Jetzt kann es natürlich doch zu Situationen kommen, in denen es einen begrenzten Interessenkonflikt geben kann. Im Finanzbereich ist es indes, wie schon erwähnt, so dass das Gruppeninteresse weitgehend berücksichtigt wird und die Tochter also die Interessen der Mutter und der Gruppe in Betracht zu ziehen hat. In der neueren Bankengesetzgebung ist zum Beispiel ausdrücklich die Möglichkeit vorgesehen, dass die Tochter auf freiwilliger Basis und ohne sich selbst zu gefährden, der Mutter helfen kann.

Wäre es eine mögliche Entwicklung für Luxemburg, dass der Regulator Aufsichtsratsmitglied wird wie zum Beispiel in den Niederlanden?

Ich habe das in der Vergangenheit nicht befürwortet und würde es auch heute nicht befürworten. Ich denke, wenn der Regulator auch nur als Zuhörer mit am Tisch sitzt, führt das zu einer merkwürdigen Vermischung der Kompetenzen und Verantwortlichkeiten. Ich kann zwar verstehen, dass es für den Regulator von grossem Interesse sein kann, die wirklichen Abläufe im Innenleben einer Gesellschaft mitzubekommen. Er würde dann sicher die einzelnen Mitglieder besser kennen lernen und vielleicht sogar ihre „fit- and properness“ besser einschätzen können. Dennoch denke ich nicht, dass es die richtige Vorgehensweise wäre,

Meiner Meinung nach hat jeder seine eigene Verantwortung und Kompetenz. Dies gilt auch innerhalb einer Gesellschaft. Es ist sicher gut, dass in den letzten Jahren mehr Gewicht auf Zusammensetzung und Rolle des Verwaltungsrats gelegt wurde. Dennoch sollte man hier nicht zu weit gehen. Vorstand ist Vorstand und Aufsichtsrat ist Aufsichtsrat.

Wenn beide Gremien gut zusammen arbeiten, ist das sehr positiv, aber eine Vermengung sollte man vermeiden.

Gibt es noch Gesetzeslücken im Finanzbereich?

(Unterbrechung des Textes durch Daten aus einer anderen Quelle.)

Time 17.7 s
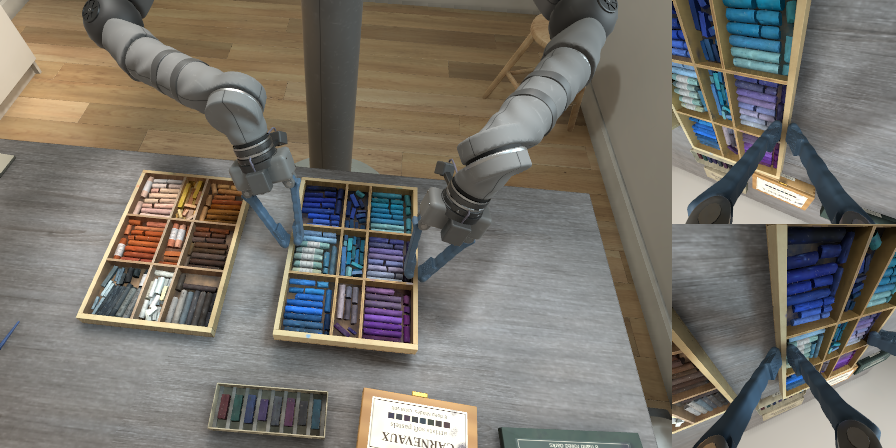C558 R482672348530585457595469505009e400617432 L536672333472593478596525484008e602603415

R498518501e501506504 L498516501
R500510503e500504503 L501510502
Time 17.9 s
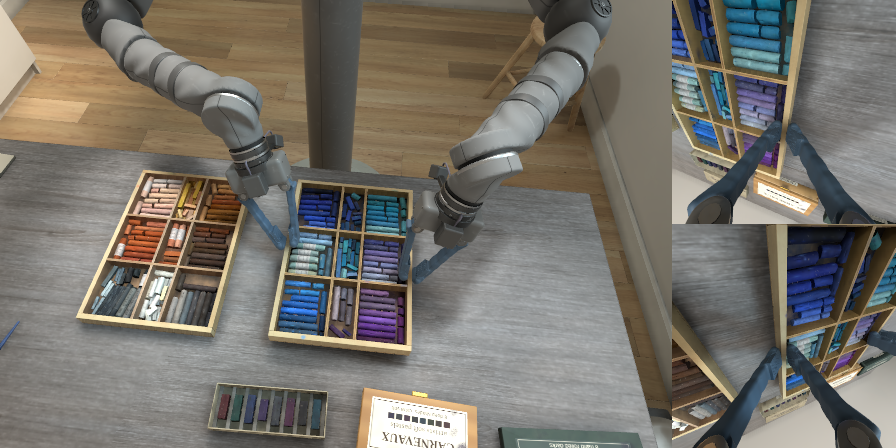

Ich denke, in den letzten Jahren wurde so viel reguliert, dass kaum noch wesentliche Lücken bleiben können, es sei denn hier und da bei Detailfragen. Im Gegenteil, das oft hastige Regulieren hat sicher zu Widersprüchen und Ueberschneidungen geführt. Diese müssten ausgebügelt werden und das eine oder andere könnte vielleicht sogar zurückgenommen werden.

Die wichtigen Felder sind alle abgedeckt und es sind ja auch keine wesentlichen Neuerungen aus Brüssel zu erwarten.

Jetzt sollte das gesamte Regelwerk in die Praxis umgesetzt und gelebt werden.